Il me semble que l'oraison silencieuse du prêtre commence par le constat du décalage dont j'ai précédemment parlé. Pour lui comme pour tout chrétien, l'oraison silencieuse - je ne parle pas ici de la méditation, qui est un exercice discursif, mais bien de la prière "sans filet", "sans support" - conduit toujours à la découverte de sa misère, mais d'une misère tellement "miséricordiée" (si l'on ose ce néologisme) qu'on en est tout de suite débarrassé.

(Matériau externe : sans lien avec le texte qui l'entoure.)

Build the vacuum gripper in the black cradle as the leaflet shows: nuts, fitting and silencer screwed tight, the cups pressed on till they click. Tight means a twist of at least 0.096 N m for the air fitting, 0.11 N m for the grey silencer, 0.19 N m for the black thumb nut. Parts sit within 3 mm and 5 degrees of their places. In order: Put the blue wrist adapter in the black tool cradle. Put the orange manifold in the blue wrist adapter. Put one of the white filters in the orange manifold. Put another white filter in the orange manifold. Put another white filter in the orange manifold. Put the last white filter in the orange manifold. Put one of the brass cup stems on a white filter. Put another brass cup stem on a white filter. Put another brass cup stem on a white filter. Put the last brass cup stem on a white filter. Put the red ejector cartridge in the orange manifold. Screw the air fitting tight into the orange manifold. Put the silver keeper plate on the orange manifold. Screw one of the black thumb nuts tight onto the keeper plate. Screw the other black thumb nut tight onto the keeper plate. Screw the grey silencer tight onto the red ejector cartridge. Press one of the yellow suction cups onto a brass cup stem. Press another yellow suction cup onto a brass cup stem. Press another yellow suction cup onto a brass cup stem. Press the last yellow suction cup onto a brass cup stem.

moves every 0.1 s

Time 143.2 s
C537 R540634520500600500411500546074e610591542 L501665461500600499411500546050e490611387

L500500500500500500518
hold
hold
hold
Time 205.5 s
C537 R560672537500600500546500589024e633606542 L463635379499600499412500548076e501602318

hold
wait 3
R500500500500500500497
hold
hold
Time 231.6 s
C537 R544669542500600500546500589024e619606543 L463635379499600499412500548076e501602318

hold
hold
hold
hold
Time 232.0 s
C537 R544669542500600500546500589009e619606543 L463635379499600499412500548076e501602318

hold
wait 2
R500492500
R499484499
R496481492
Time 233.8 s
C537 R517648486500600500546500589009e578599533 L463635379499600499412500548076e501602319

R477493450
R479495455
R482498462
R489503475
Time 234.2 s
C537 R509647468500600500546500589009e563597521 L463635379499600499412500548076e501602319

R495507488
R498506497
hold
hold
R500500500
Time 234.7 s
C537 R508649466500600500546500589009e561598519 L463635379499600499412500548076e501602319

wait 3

C'est que nous ne nous connaissons pas nous-mêmes : nous vivons dans la représentation de nous-mêmes, dans le théâtre extérieur et intérieur de nos personnages, de nos rôles. Mais qui sommes-nous, en vérité? Seule la prière nous délivre, dans le face à face silencieux avec Dieu, notre Créateur et notre Sauveur, la révélation de notre idéntité véritable. Devant Dieu, nous nous voyons peu à peu tels que nous sommes et que les critiques inévitables d'autrui nous font pressentir. Mais, surtout, nous nous découvrons sauvés, réconciliés de l'intérieur avec nous-mêmes, plus conscients de nos faiblesses, mais éveillés à la présence de Celui qui, plus faible encore que nous-mêmes par consentement d'amour, nous précède en nous-mêmes pour nous dire combien nous comptons aux yeux de l'Amour.
Je crois qu'aucune vie chrétienne et, en particulier, aucune vie sacerdotale, n'est possible sans ce genre de rencontre qui est au-delà des mots. Ôtez l'oraison, rien n'est fécond dans la vie de l'Eglise. Prenez le temps de l'oraison, et l'amour (agapè) devient possible, reçu et peut-être même partagé.